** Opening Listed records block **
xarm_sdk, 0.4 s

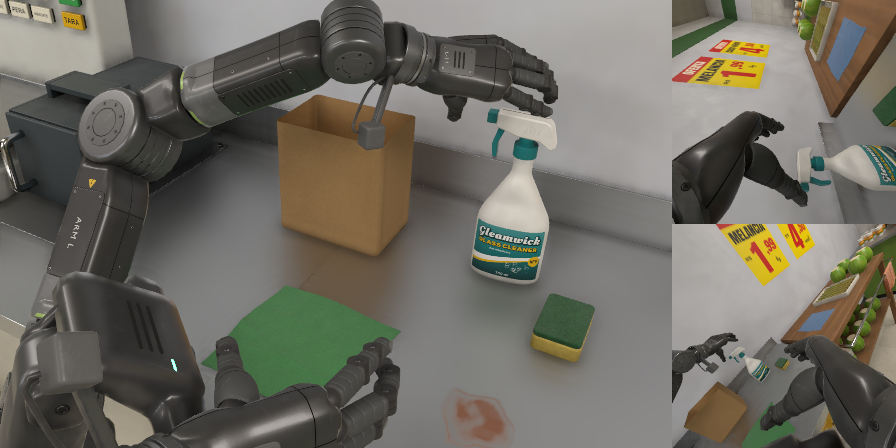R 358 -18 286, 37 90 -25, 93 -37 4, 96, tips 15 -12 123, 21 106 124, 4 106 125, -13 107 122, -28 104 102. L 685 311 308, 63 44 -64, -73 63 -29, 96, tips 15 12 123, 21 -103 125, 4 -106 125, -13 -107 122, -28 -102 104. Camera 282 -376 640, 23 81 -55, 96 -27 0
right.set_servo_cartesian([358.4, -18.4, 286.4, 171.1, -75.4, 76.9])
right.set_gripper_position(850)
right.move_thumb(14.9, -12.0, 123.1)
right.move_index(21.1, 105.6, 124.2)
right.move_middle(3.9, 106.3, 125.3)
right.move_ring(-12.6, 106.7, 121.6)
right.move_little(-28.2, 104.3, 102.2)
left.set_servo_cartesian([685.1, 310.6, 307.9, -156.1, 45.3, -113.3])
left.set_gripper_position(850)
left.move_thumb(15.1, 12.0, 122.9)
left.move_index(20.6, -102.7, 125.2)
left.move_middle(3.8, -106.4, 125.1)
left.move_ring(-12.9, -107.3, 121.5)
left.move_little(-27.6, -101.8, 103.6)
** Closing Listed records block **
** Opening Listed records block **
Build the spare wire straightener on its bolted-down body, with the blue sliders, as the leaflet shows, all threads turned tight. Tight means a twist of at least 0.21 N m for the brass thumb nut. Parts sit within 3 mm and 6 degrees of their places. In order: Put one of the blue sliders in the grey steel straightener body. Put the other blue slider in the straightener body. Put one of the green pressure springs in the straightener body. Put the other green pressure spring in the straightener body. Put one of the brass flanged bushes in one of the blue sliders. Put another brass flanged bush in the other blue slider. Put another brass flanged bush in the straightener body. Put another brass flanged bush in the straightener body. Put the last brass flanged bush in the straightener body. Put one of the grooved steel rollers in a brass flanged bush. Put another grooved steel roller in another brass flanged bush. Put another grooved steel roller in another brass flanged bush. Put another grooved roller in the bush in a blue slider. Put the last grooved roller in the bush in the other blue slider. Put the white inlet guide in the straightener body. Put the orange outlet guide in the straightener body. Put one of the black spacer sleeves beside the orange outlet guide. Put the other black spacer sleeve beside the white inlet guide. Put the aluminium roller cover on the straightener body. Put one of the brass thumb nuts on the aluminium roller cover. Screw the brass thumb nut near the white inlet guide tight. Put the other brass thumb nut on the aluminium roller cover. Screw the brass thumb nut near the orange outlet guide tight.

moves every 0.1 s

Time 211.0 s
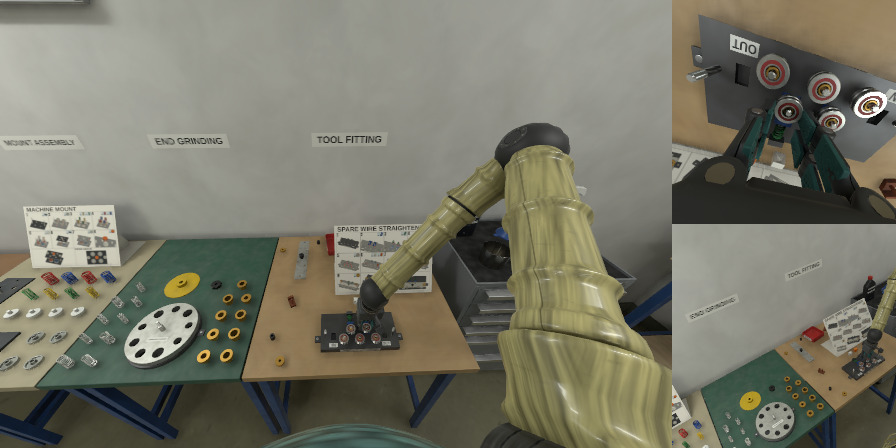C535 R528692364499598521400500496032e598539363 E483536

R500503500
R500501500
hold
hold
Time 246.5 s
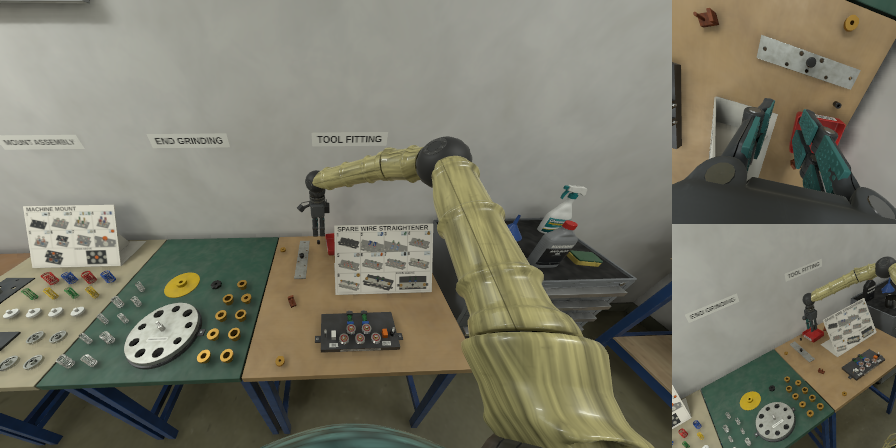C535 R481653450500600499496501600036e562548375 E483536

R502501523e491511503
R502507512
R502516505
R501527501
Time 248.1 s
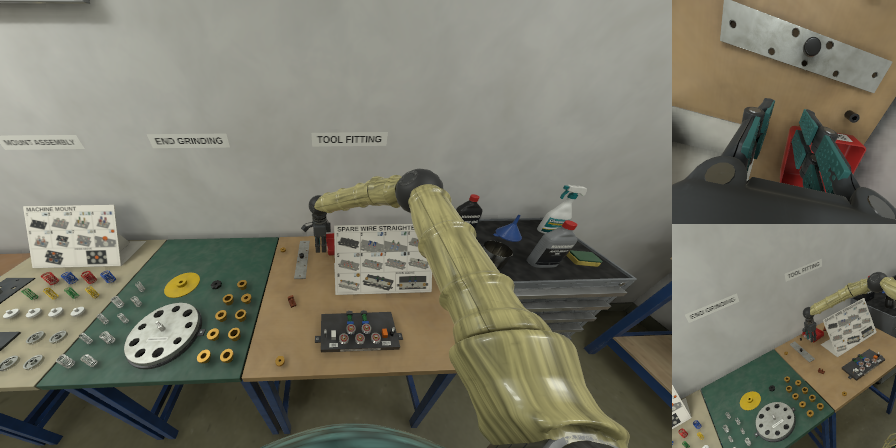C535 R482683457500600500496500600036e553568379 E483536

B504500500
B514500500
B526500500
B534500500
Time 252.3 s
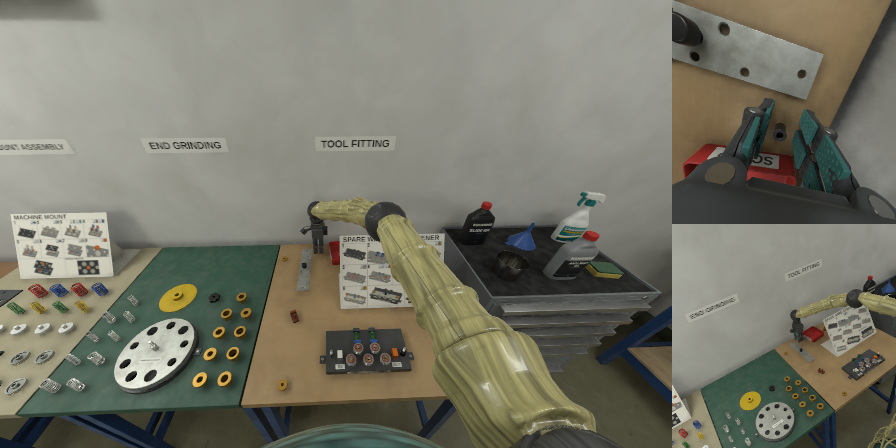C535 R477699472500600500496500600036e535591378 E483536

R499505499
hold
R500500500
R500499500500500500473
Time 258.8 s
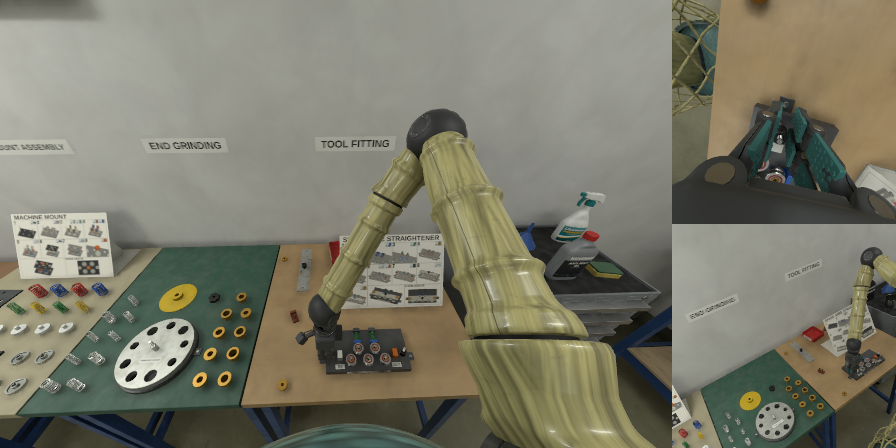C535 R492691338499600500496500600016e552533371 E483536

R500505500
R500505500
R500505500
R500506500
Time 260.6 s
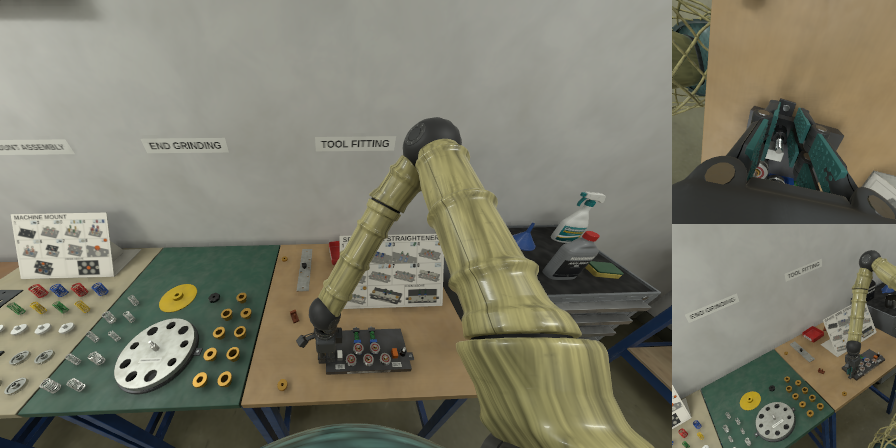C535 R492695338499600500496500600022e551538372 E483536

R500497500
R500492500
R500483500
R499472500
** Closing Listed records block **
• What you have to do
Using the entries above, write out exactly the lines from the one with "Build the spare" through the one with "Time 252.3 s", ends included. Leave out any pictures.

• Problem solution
Build the spare wire straightener on its bolted-down body, with the blue sliders, as the leaflet shows, all threads turned tight. Tight means a twist of at least 0.21 N m for the brass thumb nut. Parts sit within 3 mm and 6 degrees of their places. In order: Put one of the blue sliders in the grey steel straightener body. Put the other blue slider in the straightener body. Put one of the green pressure springs in the straightener body. Put the other green pressure spring in the straightener body. Put one of the brass flanged bushes in one of the blue sliders. Put another brass flanged bush in the other blue slider. Put another brass flanged bush in the straightener body. Put another brass flanged bush in the straightener body. Put the last brass flanged bush in the straightener body. Put one of the grooved steel rollers in a brass flanged bush. Put another grooved steel roller in another brass flanged bush. Put another grooved steel roller in another brass flanged bush. Put another grooved roller in the bush in a blue slider. Put the last grooved roller in the bush in the other blue slider. Put the white inlet guide in the straightener body. Put the orange outlet guide in the straightener body. Put one of the black spacer sleeves beside the orange outlet guide. Put the other black spacer sleeve beside the white inlet guide. Put the aluminium roller cover on the straightener body. Put one of the brass thumb nuts on the aluminium roller cover. Screw the brass thumb nut near the white inlet guide tight. Put the other brass thumb nut on the aluminium roller cover. Screw the brass thumb nut near the orange outlet guide tight.

moves every 0.1 s

Time 211.0 s
C535 R528692364499598521400500496032e598539363 E483536

R500503500
R500501500
hold
hold
Time 246.5 s
C535 R481653450500600499496501600036e562548375 E483536

R502501523e491511503
R502507512
R502516505
R501527501
Time 248.1 s
C535 R482683457500600500496500600036e553568379 E483536

B504500500
B514500500
B526500500
B534500500
Time 252.3 s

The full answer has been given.